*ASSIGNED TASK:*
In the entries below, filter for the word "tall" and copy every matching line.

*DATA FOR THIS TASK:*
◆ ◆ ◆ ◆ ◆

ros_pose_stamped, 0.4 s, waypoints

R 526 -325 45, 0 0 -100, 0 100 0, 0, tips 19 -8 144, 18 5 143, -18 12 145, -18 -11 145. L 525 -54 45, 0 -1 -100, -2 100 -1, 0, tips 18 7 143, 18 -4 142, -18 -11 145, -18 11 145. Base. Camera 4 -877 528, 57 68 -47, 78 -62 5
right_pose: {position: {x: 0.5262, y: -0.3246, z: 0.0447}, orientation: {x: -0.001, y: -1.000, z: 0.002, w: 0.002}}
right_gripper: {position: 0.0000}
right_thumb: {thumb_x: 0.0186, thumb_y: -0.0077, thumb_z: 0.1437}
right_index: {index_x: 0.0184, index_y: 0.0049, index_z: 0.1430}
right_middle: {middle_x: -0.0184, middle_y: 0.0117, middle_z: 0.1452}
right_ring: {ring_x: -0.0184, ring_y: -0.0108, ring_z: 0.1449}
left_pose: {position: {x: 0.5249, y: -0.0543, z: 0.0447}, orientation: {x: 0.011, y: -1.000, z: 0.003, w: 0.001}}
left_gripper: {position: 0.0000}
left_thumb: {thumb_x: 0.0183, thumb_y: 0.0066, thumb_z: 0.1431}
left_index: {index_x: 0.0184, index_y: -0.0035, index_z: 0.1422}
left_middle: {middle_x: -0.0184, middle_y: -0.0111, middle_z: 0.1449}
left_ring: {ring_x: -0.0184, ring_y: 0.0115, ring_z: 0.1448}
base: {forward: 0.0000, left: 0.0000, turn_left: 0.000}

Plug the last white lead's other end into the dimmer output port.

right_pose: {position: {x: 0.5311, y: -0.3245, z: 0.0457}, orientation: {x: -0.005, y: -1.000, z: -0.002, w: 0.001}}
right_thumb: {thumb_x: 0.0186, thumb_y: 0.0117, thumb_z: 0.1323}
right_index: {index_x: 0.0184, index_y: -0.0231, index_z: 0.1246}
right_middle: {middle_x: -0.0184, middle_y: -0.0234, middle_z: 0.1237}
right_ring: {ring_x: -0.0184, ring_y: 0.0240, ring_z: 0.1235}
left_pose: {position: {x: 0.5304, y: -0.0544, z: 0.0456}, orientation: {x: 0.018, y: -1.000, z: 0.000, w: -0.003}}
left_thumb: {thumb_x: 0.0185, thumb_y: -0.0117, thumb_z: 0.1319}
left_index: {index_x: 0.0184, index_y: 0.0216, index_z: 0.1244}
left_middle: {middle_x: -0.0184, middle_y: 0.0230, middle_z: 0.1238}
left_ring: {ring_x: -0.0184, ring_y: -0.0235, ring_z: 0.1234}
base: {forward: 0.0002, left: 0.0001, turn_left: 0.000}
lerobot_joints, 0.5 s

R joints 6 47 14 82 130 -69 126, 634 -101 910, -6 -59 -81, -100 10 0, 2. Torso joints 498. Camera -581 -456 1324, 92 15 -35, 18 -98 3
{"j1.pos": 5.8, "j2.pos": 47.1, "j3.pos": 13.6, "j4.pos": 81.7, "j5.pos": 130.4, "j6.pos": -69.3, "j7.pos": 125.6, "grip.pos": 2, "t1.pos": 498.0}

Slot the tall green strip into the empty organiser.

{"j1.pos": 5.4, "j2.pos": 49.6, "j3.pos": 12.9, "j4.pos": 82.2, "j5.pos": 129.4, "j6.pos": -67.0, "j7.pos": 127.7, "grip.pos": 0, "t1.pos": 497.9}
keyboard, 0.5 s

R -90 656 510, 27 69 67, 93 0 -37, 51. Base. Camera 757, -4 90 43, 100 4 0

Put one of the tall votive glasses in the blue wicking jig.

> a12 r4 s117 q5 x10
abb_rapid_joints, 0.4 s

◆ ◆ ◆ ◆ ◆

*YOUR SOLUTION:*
Slot the tall green strip into the empty organiser.
Put one of the tall votive glasses in the blue wicking jig.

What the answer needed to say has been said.